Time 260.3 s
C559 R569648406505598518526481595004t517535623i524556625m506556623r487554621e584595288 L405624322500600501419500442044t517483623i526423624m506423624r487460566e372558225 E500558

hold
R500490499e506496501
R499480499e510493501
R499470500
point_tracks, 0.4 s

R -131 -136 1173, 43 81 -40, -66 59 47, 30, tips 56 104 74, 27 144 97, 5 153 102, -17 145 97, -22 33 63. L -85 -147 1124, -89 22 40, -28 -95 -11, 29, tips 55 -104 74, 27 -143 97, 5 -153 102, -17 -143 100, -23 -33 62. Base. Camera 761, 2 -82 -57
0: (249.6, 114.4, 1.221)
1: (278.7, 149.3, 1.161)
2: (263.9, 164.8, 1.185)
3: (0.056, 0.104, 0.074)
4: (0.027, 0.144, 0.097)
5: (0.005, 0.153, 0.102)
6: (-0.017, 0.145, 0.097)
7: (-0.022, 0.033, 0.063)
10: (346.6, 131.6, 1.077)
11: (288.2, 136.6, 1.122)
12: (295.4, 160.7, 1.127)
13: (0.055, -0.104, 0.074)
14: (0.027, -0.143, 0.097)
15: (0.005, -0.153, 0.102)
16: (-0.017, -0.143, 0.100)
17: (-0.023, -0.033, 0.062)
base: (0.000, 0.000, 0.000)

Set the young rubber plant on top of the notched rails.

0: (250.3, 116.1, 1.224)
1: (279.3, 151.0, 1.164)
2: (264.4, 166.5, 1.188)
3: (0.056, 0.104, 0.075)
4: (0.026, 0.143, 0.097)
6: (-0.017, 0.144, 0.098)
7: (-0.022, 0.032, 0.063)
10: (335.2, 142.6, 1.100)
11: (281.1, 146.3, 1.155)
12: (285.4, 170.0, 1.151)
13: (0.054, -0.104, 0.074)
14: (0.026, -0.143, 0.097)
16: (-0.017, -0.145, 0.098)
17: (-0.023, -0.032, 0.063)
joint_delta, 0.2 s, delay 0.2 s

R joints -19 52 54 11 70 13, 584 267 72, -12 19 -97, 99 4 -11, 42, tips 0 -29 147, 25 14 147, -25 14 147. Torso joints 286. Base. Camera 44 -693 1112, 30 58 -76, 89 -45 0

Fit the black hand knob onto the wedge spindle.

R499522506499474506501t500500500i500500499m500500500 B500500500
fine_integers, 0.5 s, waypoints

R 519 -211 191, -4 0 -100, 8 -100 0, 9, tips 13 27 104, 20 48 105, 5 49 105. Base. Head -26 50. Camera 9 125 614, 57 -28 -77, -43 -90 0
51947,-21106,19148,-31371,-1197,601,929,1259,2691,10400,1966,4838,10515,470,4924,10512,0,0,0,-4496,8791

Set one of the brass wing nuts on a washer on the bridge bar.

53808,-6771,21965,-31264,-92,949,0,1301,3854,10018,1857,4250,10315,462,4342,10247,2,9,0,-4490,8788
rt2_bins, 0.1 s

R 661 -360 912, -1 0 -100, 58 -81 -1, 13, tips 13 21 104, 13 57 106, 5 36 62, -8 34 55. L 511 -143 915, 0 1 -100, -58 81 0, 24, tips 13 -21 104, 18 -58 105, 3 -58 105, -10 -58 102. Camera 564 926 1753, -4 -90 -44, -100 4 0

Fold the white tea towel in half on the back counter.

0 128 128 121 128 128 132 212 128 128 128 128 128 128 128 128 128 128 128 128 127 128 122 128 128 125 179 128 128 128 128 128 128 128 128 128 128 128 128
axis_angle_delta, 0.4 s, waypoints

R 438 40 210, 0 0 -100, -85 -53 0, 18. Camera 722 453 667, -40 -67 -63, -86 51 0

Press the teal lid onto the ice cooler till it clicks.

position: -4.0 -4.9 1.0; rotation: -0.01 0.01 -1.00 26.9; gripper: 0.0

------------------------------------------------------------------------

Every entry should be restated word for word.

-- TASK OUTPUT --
Time 260.3 s
C559 R569648406505598518526481595004t517535623i524556625m506556623r487554621e584595288 L405624322500600501419500442044t517483623i526423624m506423624r487460566e372558225 E500558

hold
R500490499e506496501
R499480499e510493501
R499470500
point_tracks, 0.4 s

R -131 -136 1173, 43 81 -40, -66 59 47, 30, tips 56 104 74, 27 144 97, 5 153 102, -17 145 97, -22 33 63. L -85 -147 1124, -89 22 40, -28 -95 -11, 29, tips 55 -104 74, 27 -143 97, 5 -153 102, -17 -143 100, -23 -33 62. Base. Camera 761, 2 -82 -57
0: (249.6, 114.4, 1.221)
1: (278.7, 149.3, 1.161)
2: (263.9, 164.8, 1.185)
3: (0.056, 0.104, 0.074)
4: (0.027, 0.144, 0.097)
5: (0.005, 0.153, 0.102)
6: (-0.017, 0.145, 0.097)
7: (-0.022, 0.033, 0.063)
10: (346.6, 131.6, 1.077)
11: (288.2, 136.6, 1.122)
12: (295.4, 160.7, 1.127)
13: (0.055, -0.104, 0.074)
14: (0.027, -0.143, 0.097)
15: (0.005, -0.153, 0.102)
16: (-0.017, -0.143, 0.100)
17: (-0.023, -0.033, 0.062)
base: (0.000, 0.000, 0.000)

Set the young rubber plant on top of the notched rails.

0: (250.3, 116.1, 1.224)
1: (279.3, 151.0, 1.164)
2: (264.4, 166.5, 1.188)
3: (0.056, 0.104, 0.075)
4: (0.026, 0.143, 0.097)
6: (-0.017, 0.144, 0.098)
7: (-0.022, 0.032, 0.063)
10: (335.2, 142.6, 1.100)
11: (281.1, 146.3, 1.155)
12: (285.4, 170.0, 1.151)
13: (0.054, -0.104, 0.074)
14: (0.026, -0.143, 0.097)
16: (-0.017, -0.145, 0.098)
17: (-0.023, -0.032, 0.063)
joint_delta, 0.2 s, delay 0.2 s

R joints -19 52 54 11 70 13, 584 267 72, -12 19 -97, 99 4 -11, 42, tips 0 -29 147, 25 14 147, -25 14 147. Torso joints 286. Base. Camera 44 -693 1112, 30 58 -76, 89 -45 0

Fit the black hand knob onto the wedge spindle.

R499522506499474506501t500500500i500500499m500500500 B500500500
fine_integers, 0.5 s, waypoints

R 519 -211 191, -4 0 -100, 8 -100 0, 9, tips 13 27 104, 20 48 105, 5 49 105. Base. Head -26 50. Camera 9 125 614, 57 -28 -77, -43 -90 0
51947,-21106,19148,-31371,-1197,601,929,1259,2691,10400,1966,4838,10515,470,4924,10512,0,0,0,-4496,8791

Set one of the brass wing nuts on a washer on the bridge bar.

53808,-6771,21965,-31264,-92,949,0,1301,3854,10018,1857,4250,10315,462,4342,10247,2,9,0,-4490,8788
rt2_bins, 0.1 s

R 661 -360 912, -1 0 -100, 58 -81 -1, 13, tips 13 21 104, 13 57 106, 5 36 62, -8 34 55. L 511 -143 915, 0 1 -100, -58 81 0, 24, tips 13 -21 104, 18 -58 105, 3 -58 105, -10 -58 102. Camera 564 926 1753, -4 -90 -44, -100 4 0

Fold the white tea towel in half on the back counter.

0 128 128 121 128 128 132 212 128 128 128 128 128 128 128 128 128 128 128 128 127 128 122 128 128 125 179 128 128 128 128 128 128 128 128 128 128 128 128
axis_angle_delta, 0.4 s, waypoints

R 438 40 210, 0 0 -100, -85 -53 0, 18. Camera 722 453 667, -40 -67 -63, -86 51 0

Press the teal lid onto the ice cooler till it clicks.

position: -4.0 -4.9 1.0; rotation: -0.01 0.01 -1.00 26.9; gripper: 0.0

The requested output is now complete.